(670 The Score) Exactly one year ago Tuesday, Bears chairman George McCaskey was in the mood to lecture. Fresh off a 6-11 season, the Bears were out a head coach and a general manager. Forget direction – the team didn’t even have anyone at the wheel. As media members from all sorts of Chicago outlets took a deep sigh and logged into Zoom, the four dozen hands-up emojis in the chat box revealed just how many questions there were about the team’s status quo. With the spotlight firmly focused on McCaskey (and president Ted Phillips for some reason?), this was his best chance in months to reassure Bears fans that the outlook wasn't quite as bad as it seemed.
“An NFL head coach understands and accepts that he’ll be subjected to a fair amount of criticism and that unfortunately, some of it will be personal,” McCaskey said five sentences into his opening remarks after firing coach Matt Nagy and general manager Ryan Pace. “Coach’s children do not strike the same bargain. What Matt’s oldest son was made to endure at a high school playoff football game was shameful and inexcusable. All he wanted to do was play a game he loves with his friends. Coaches’ kids should be off limits … Ryan’s and Matt’s kids probably aren’t very happy with the Bears right now.”
If you’ve followed along with any of the Bears’ end-of-season press conferences over the last decade or so, McCaskey's well-meaning – some may call it misguided – attempt to open the conversation by chastising a high school cheering section two months after the fact probably didn’t come as much of a surprise. Executives at Halas Hall have made a real habit of stepping in it over the last three or four tenures, to the point that these January debriefs started to morph into something a bit more tense. At times, it felt like a sparring session between a grumpy, defiant front office and an even grumpier, impatient media. More than a few eyes rolled as the definition of "collaboration" was permanently drilled into all of our skulls for 20 minutes before a PR staffer loudly announced that they’d had enough.

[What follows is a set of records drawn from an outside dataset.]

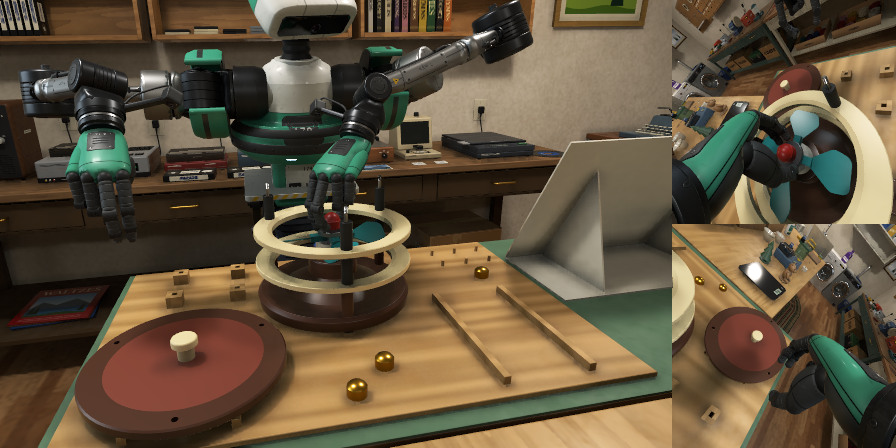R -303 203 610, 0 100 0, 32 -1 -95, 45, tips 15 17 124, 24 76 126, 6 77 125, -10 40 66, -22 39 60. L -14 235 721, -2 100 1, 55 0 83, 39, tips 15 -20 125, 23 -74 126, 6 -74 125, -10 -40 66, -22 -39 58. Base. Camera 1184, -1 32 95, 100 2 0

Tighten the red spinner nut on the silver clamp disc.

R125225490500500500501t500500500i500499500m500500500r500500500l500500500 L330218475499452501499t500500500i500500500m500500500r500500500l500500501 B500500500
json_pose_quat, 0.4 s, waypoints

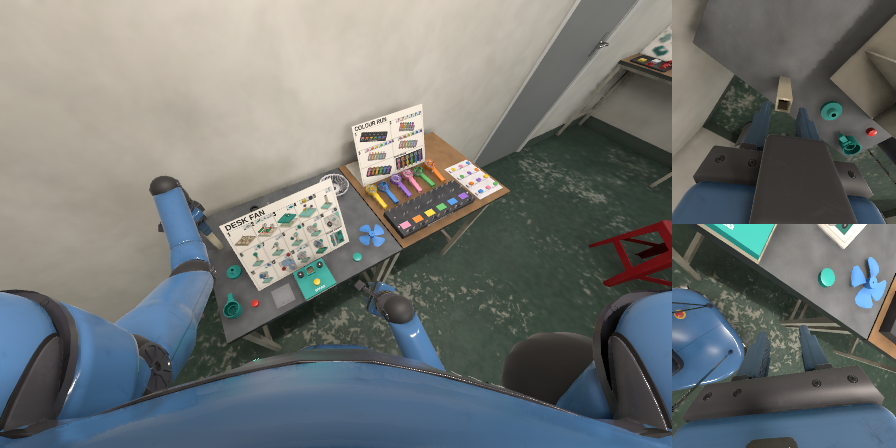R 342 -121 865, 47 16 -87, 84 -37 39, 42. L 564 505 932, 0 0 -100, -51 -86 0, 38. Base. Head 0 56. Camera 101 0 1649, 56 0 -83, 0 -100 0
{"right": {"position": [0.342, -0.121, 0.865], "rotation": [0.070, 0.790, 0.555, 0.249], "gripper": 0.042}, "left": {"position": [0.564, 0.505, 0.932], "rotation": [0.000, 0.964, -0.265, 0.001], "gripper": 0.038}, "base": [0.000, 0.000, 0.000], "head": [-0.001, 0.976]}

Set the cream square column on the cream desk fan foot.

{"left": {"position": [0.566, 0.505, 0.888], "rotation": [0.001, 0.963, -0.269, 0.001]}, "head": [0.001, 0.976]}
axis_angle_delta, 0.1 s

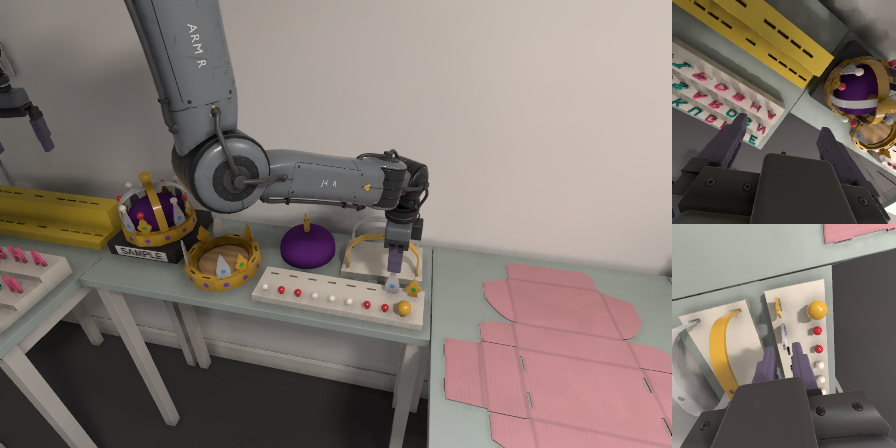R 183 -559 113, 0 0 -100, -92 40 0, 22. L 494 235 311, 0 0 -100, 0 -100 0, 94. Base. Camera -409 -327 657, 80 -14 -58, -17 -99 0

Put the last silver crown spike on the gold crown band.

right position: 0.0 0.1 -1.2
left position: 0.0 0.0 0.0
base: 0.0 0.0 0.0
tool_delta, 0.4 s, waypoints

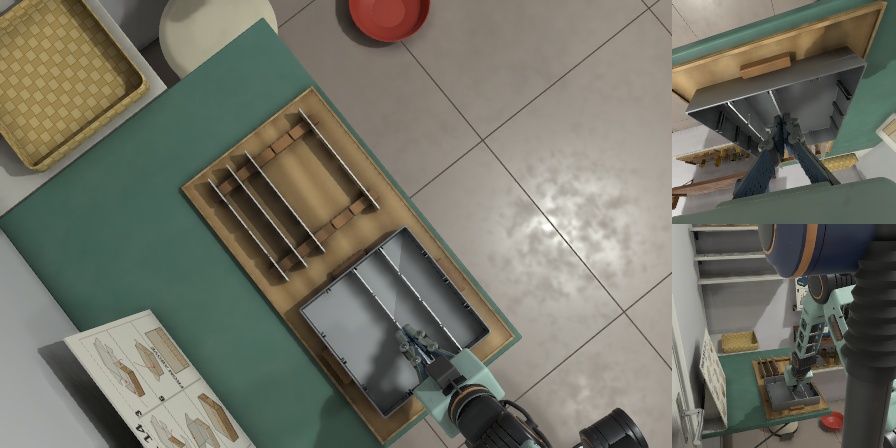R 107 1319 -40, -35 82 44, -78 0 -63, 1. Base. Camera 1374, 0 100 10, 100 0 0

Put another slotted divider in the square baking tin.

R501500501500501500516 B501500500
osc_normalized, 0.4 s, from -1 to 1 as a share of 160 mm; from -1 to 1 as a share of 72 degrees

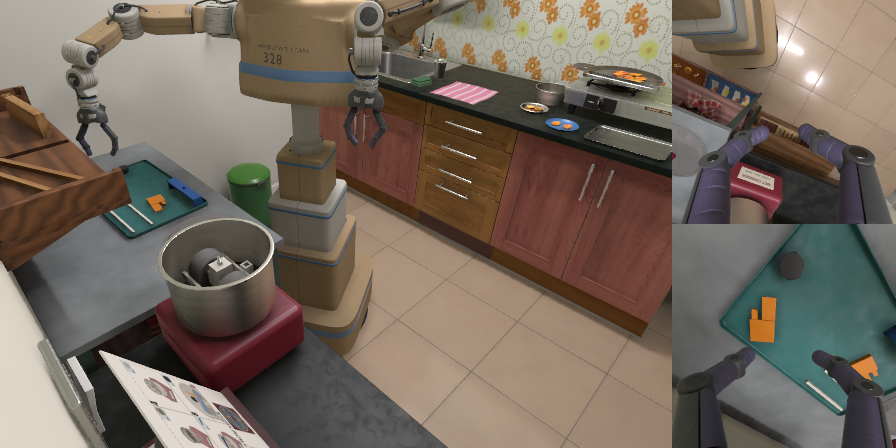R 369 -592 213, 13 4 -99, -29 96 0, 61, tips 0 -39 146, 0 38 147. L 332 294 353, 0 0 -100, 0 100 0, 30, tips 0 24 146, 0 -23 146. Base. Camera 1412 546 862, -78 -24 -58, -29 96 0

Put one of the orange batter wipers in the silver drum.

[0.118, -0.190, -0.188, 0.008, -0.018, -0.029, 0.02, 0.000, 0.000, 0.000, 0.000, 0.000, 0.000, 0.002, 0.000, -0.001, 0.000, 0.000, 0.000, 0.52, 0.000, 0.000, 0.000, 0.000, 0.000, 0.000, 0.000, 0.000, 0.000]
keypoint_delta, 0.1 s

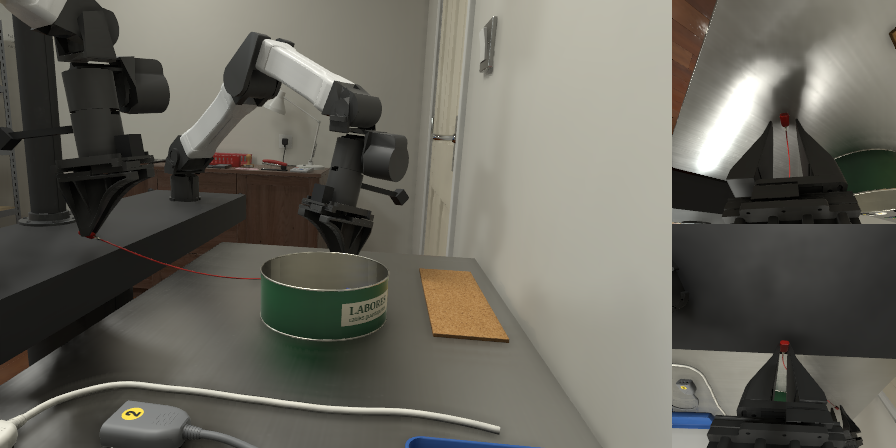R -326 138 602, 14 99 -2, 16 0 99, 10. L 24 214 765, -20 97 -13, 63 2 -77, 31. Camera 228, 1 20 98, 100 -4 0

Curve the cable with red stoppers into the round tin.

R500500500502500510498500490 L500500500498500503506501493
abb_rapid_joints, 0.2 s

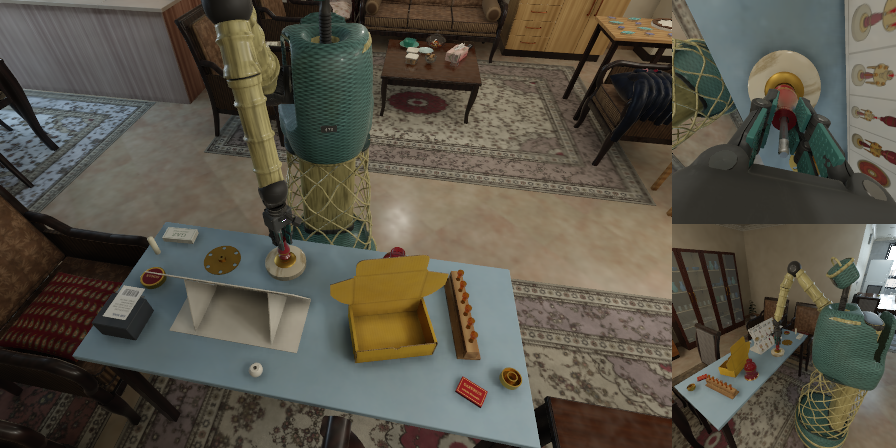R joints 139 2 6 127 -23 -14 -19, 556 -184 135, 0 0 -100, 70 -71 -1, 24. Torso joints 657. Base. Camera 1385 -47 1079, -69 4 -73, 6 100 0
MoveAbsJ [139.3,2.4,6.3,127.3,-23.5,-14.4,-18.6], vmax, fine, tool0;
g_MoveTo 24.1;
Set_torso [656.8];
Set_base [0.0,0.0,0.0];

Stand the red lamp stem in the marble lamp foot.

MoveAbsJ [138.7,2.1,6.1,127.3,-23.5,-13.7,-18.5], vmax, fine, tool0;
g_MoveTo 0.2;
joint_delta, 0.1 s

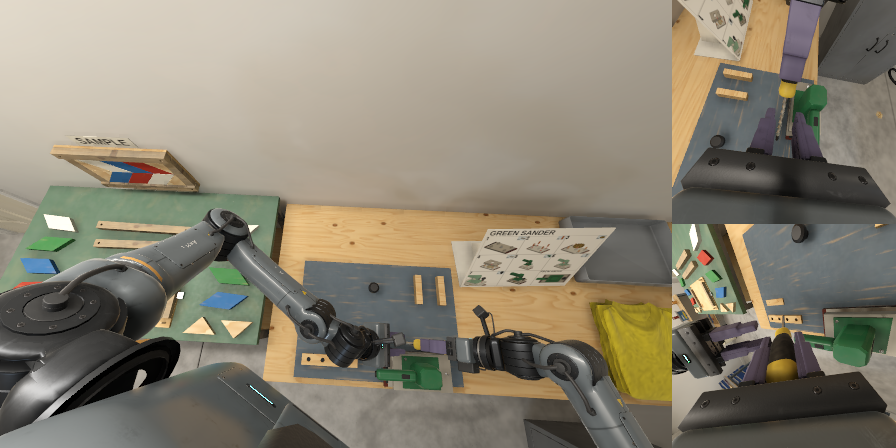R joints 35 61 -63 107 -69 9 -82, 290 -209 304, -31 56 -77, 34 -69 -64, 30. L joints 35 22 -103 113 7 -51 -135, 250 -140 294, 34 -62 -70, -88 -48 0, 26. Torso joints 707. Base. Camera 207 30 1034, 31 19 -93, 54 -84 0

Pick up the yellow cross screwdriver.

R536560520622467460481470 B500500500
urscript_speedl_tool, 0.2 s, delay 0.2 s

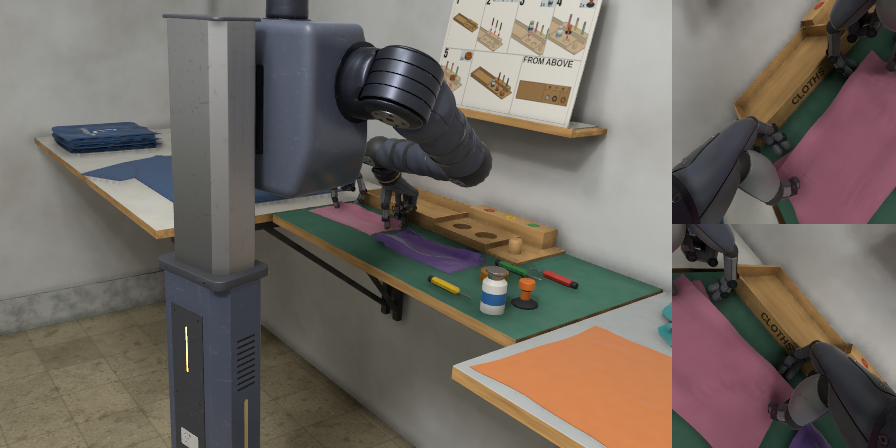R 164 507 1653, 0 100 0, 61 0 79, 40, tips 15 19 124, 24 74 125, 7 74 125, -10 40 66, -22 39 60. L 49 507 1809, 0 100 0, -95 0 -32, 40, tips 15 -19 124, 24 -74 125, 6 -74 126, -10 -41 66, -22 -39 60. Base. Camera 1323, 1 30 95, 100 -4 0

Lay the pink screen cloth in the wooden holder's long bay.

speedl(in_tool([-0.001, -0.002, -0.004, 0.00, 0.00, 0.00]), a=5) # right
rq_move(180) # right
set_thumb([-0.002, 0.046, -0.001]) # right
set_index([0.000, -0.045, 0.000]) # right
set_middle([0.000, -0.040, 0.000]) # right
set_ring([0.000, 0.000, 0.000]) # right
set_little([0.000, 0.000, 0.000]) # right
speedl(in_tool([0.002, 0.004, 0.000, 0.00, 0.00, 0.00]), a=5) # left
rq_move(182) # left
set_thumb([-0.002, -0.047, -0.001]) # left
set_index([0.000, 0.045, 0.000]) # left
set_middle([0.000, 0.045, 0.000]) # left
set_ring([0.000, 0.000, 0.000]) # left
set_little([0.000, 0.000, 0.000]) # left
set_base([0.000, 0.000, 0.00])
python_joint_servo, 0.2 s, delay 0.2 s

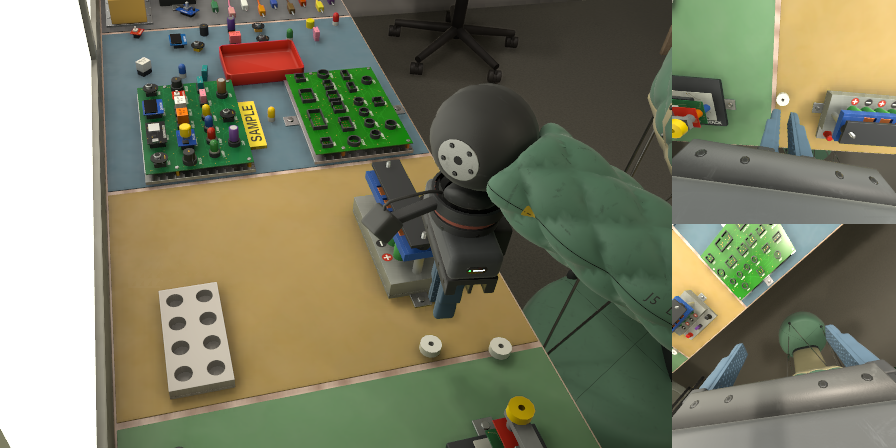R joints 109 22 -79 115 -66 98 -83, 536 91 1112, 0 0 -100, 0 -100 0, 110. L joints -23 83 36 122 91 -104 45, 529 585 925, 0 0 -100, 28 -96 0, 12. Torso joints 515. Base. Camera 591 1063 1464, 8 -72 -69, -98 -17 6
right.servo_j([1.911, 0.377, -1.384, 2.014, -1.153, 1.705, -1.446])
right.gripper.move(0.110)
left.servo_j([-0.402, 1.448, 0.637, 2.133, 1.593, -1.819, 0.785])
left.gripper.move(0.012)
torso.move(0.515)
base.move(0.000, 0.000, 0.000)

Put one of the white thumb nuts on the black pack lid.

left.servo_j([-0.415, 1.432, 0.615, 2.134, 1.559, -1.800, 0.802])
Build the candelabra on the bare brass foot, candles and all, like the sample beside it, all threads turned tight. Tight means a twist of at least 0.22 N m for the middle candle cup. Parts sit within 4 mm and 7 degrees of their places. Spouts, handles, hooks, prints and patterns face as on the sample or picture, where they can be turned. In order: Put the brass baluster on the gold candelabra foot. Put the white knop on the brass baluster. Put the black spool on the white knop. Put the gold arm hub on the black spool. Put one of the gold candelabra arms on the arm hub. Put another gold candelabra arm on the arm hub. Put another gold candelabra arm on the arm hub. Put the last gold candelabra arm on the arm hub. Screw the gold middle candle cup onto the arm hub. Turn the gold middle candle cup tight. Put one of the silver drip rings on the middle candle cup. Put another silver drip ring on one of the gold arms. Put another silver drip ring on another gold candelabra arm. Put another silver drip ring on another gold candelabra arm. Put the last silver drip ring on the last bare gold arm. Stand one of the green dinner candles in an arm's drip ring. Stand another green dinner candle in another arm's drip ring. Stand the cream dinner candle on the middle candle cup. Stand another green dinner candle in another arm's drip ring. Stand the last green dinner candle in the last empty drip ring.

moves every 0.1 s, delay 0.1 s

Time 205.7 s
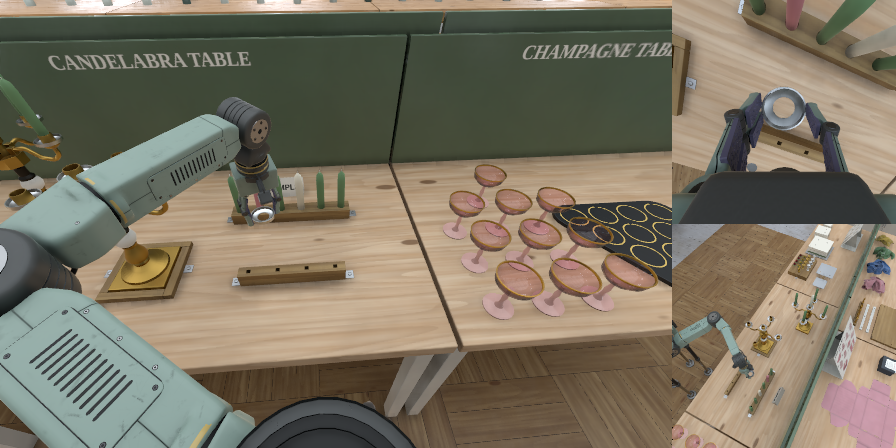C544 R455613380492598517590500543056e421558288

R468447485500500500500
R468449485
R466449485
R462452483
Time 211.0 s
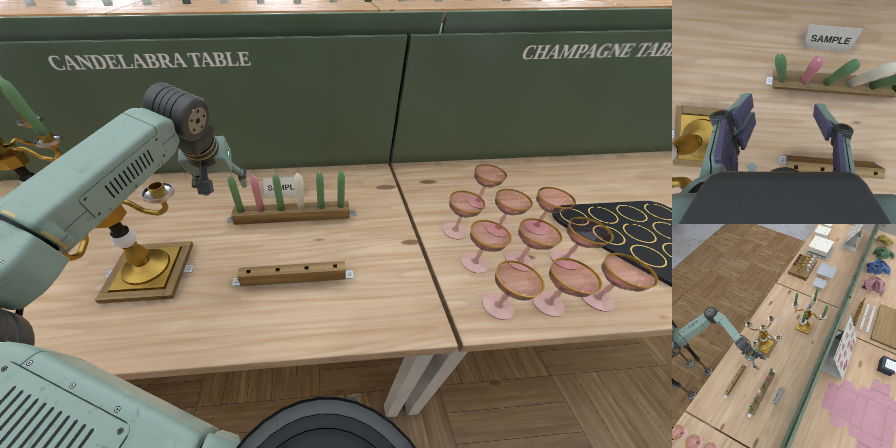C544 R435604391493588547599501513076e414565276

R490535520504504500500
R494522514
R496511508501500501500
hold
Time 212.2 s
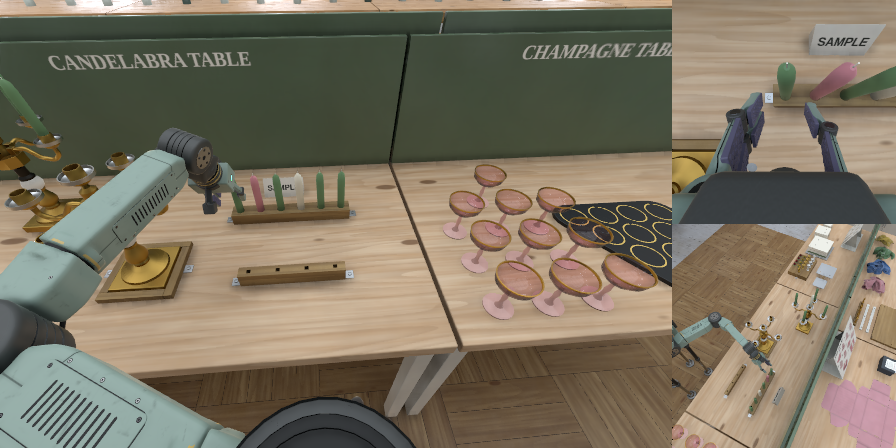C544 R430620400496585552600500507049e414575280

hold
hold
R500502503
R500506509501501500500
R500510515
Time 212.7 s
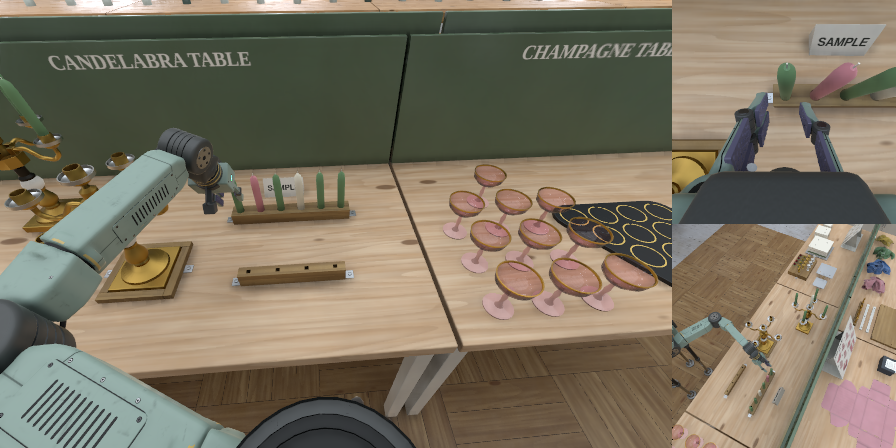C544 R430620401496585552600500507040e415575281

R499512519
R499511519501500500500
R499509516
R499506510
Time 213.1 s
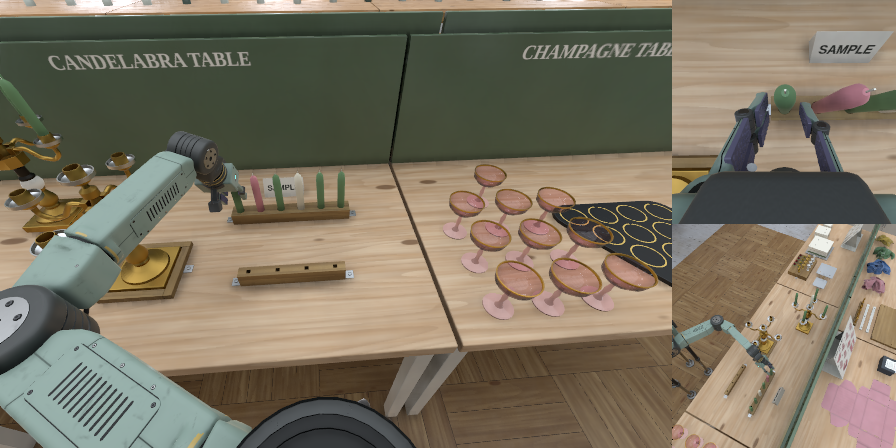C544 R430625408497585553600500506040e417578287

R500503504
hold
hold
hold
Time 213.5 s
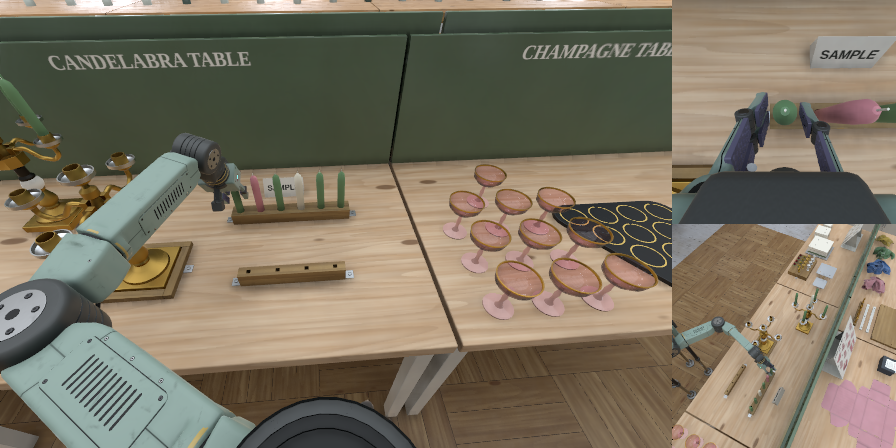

However, if you didn’t have the opportunity to watch a live-streamed press conference at 10:30 a.m. on a Tuesday, I regret to inform you that this one was boring. Maybe bland is the better word? As tempting as it may be, try not to indulge the people who immediately jumped on Twitter to suggest that general manager Ryan Poles gave some secret, coded answer about quarterback Justin Fields’ future in Chicago – Poles spoke like a GM who realized he could get his point across by talking through the media, not down to them (zing!). Consider this dry answer about Fields’ development.
“Yeah, we had good conversations,” Poles said. “I'm excited for the direction he's going, and as I mentioned before, he knows where he has to improve. I think he mentioned that the other day. We're excited about his development and where he goes next.”
See? I warned you. Nothing about this answer is interesting. It’s impossible to feel angry or slighted at being told that the team likes the direction its promising young quarterback is headed. It’s a safe, flat response that doesn’t tip the Bears’ hand, which is to say that it’s the perfect position to take for a GM with as much bargaining power as Poles has. He probably does feel that way, but the question was, "Do you plan on Justin Fields being your QB next year?" It’s the unique type of answer that leaves us enough to talk about without actually saying anything. How does he feel about running back David Montgomery, a fan favorite whose consistent effort over the last four years maybe doesn’t feel quite as appreciated as it should be?
“I've always wanted to keep David,” Poles said. "I love his mentality, how he plays the game. I've told him that to his face, and he's part of the identity that we had this year that kept us competitive … the second part of that is just the contract situation. That's something that we'll see how that goes, and if we can find common ground — obviously I've learned that you can want a player and the value has got to come together for it to happen.”
Another snoozer that also happens to make a ton of sense. Maybe "leaving a press conference with your reputation still intact" is a low bar to clear, but Poles cleared it nonetheless. Giving media members all the specific personnel answers they’re looking for obviously isn't going to happen, but there’s some credit to be given for handling a season’s worth of questions without loudly proclaiming "that’s real" with a lingering stare. Being helpful and evasive at the same time is an artform and one that Poles seems far more naturally talented at. And yeah, the personal feelings of one Bears blogger aren’t important. But the way I see it, a boring press conference deserves a boring column. Things are looking up.